Apple-Sony merger will kill both
February 17, 2008A Bloomberg columnist wonders:
It really makes you wonder why Apple Chief Executive Officer Steve Jobs doesn’t just buy Sony.
Hmm. It’s really simple. After purchasing Sony and getting rid of 90% of extraneous units (content management, semiconductor design, software development, and media production), all that is left is low margin me-too electronics (LCDs) that Apple doesn’t want or expensive stuff that people don’t want (PS3, Bravia).
Apple probably wouldn’t mind controlling the Blu-Ray technology that analysts say offers lucrative revenue streams.
Apple believes that the world is going digital – any type of peripheral storage/distribution device is a step back from Apple’s vision. Anyone notice what was left out in MacBook Air?

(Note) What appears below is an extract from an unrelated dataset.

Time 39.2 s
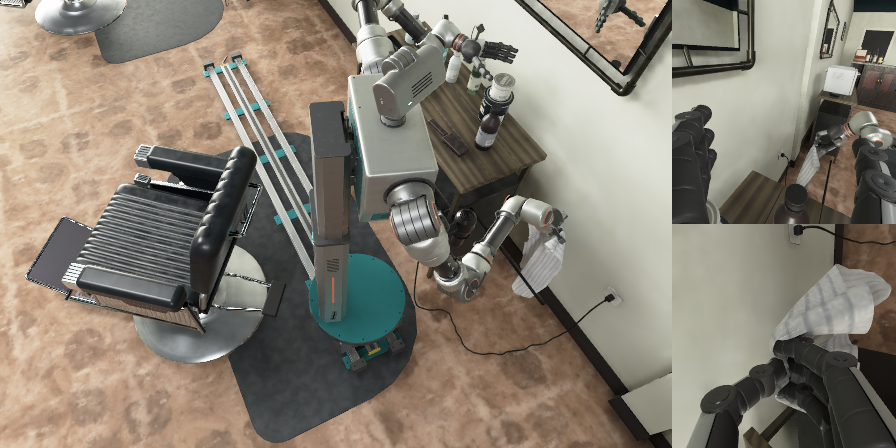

Its camera line-up also could serve Apple well — an iCamera, anyone?
No. No one. The margins on cameras are so low (Sony’s was 9.6%) because of competitive pressures that Apple might as well close shop. They make better money selling them in the Apple stores.
Or an iPhone equipped with one of Sony’s high-definition camcorders?
And it weighs 50lbs and is the size of a square watermelon.
Japan also is a market that Apple has yet to dominate.
Dominate in what? Apple actually is doing pretty well out in Japan.
Imagine the merger of two companies that boast many of the world’s top design experts. Imagine how our living rooms might look, how we might communicate, how we might work, and how we might view what’s possible in 10 years if Sony, which is strong on hardware, and Apple, which excels in software, got together.
Apple is strong on hardware AND software (it’s the close integration that differentiates it from others).This merger dream sounds just as good as AOL/Time-Warner.
I must agree with you.
When I was reading the article, my reaction was this:
Steve Jobs has the perfect job (for him) – designing and creating some of the most amazing stuff made. This is his passion and he has the perfect partners in Jonathan Ive and the rest of the Apple design team.
If Apple took over Sony, his job would become an endless yawnfest of meeting and reorganization attempts.
So you’re Steve, and you have a choice: To continue designing things you love, or to plunge into a sea of bureaucracy, never to return again alive.
I think his choice is obvious, no?
D
Sony’s like RIM– so yesterday. Why would
Apple want to buy yesterday? Apple needs to
remain focused on the future- like AppleTV &
content delivery. Why invest in Sony’s Blue-Ray;
when they can develop a platform based on an open
standard?
Agreed, agreed, agreed. Most of the posters on A/V sites that I frequent think that BluRay is the big winner for the next decade. Well, Sony better party hard now, because BluRay is already poised for a fall. It’s (hopefully) the last throes of a dying content distribution model.
Not to mention the problem that Jobs is on the Board and largest shareholder of Disney, which conflicts with Sony Pictures.
There is nothing wrong with Sony that decent Operating Systems wouldn’t cure.
Apple makes decent Operating Systems.
Sony has the answer at hand. Pay a King’s Ransom for the use of the OS X variants.
Like that would happen.
I agree with all the above comments.
In fact, the whole premise of Apple needing to buy ANYONE is foolish.
Apple is running perfectly as it is right now.
Great products, great reputation, great vision, great margins…
Why mess with success.
Bob
I totally agree. It would be counter to Apple’s product roadmap to acquire Sony.
Give me TIVO. Now there is a company that Apple needs to buy pure and simple. Know its been talked about before, but with Apple TV something they fill they need to do then TV content will round out their offering.
No Tivo, either, please. As previous posters have correctly pointed out, digital distribution (not thru TV or cable) is the future.
no babe ……. they wont be killed
Apple just spent the last 10 years going in the complete opposite direction to Sony. They are 180 degrees, total opposites. Ten years ago I had a Sony portable DAT, Sony portable CD player, and Sony phone, but they are all gone now in favor of an iPhone and an iPod nano with a CD-quality voice recorder. Buying Sony is not going to help Apple help me.
Same with TiVo … iTunes is already a next-generation TiVo. Apple might as well put the stripes back in their logo if they are feeling that retro.
Apple is expanding and acquiring companies, but they buy small companies that have like one truly great product and many great people and is easy to incorporate into the larger company, or they buy one product from someone else. They’re shopping for things that can help them make the products they want to make, not adding bulk for the sake of bulk.
Apple needs Sony like a fish needs a bicycle. The only part of Sony I can imagine really being valuable to Apple is their music and movie content. In every other way, Apple already overshadows Sony.
Steve is too smart to buy Sony. Who needs all of that baggage. He would have to spend all of his time and energy trying to shape up a overweight company who has too many low margin products and a bureaucracy that would take a lifetime to change.